There was the drawn penalty his line created after a pair of high-low passes from the diminutive American kept the cycle alive.

Then: Bracco finishing off a play in the low slot. The goal. The 1-0 lead.

“I don’t think anybody will tell you they don’t like scoring and it was something I was able to bring to this team and luckily I was able to provide it,” Bracco said.

In the second period, there was the pass to Logan Stanley at the point to set up the game-tying 2-2 goal too.

Bracco’s best play didn’t come until the third though — a three-zone skate that ended in him going heel-to-heel twice off the rush around the same defender (T.J. Fergus) before sliding a pass to a wide open Aaron Luchuk in the slot for the 4-3 goal. He nearly set up Knott for the 5-3 lead with a neutral zone breakaway pass too.

It’s hard to miss #97, with his visor tilted to the sky, his shirt tucked, and his forward stance. It’s easy to miss the clean outlet passes and the little chip plays along the boards. But it’s the big plays that counted.

“Bracco’s a great kid. He’s great in the locker room,” said Spitfires head coach Rocky Thompson, pausing to hug friends and family. “The guys love him. He’s a glue guy and he’s a big-game player. We knew that when we were getting him when we were at the World Juniors and he had to come up big consistently.”

The Spitsfires weren’t even supposed to be in the game — the host team in the tournament of champions rarely is. That’s what makes their 4-0 run to the top of the CHL’s 60 teams that much more special.

But Bracco knew they could do it. He said as much before the game and he reaffirmed on the ice.

“You have to have confidence and I knew I’d come out here and have a big one for this team,” Bracco said. “We were a confident group and we knew we had something to prove and we proved a lot of people wrong.”

It wasn’t always easy though. Bracco cooled off after his trade from the Kitchener Rangers to the Spitfires at the OHL’s deadline.

“When we first acquired him, he was two points a game,” said Spitfires general manager Warren Rychel, who became Bracco’s billet father in Windsor. “We had to adjust him and he was cheating a bit. And Bracco was great on the boards tonight. Bracco has been great.”

“Warren took me into his home with his family and I’m grateful for that,” Bracco noted.

The players struggled to adjust to Bracco’s style too.

“To be honest with you, at first we couldn’t do anything,” Sergachev said. “We couldn’t connect with him on the ice because he was just so much different. He’s another level of player. And now he played his best and our team played its best.”

The game’s final few seconds were the hardest.

“I was looking up and it was 35 seconds and then 11 seconds and then the D went in and I couldn’t even watch, I started punching the glass — it was the first time I’d ever hit anything,” Bracco said, smiling and laughing and remembering.

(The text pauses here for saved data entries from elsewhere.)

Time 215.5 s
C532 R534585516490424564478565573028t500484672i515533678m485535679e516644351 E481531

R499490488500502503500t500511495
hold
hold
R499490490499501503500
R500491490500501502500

Now he’s got work to do. Bracco will go home to see his family in New York — he didn’t see them much this year — for a couple of weeks before returning to Toronto for development camp and training.

But he’ll never forget this year. It was perfect.

“It’s an unbelievable feeling and to have this feeling and be able to win a World Junior in the same year is pretty special,” he said.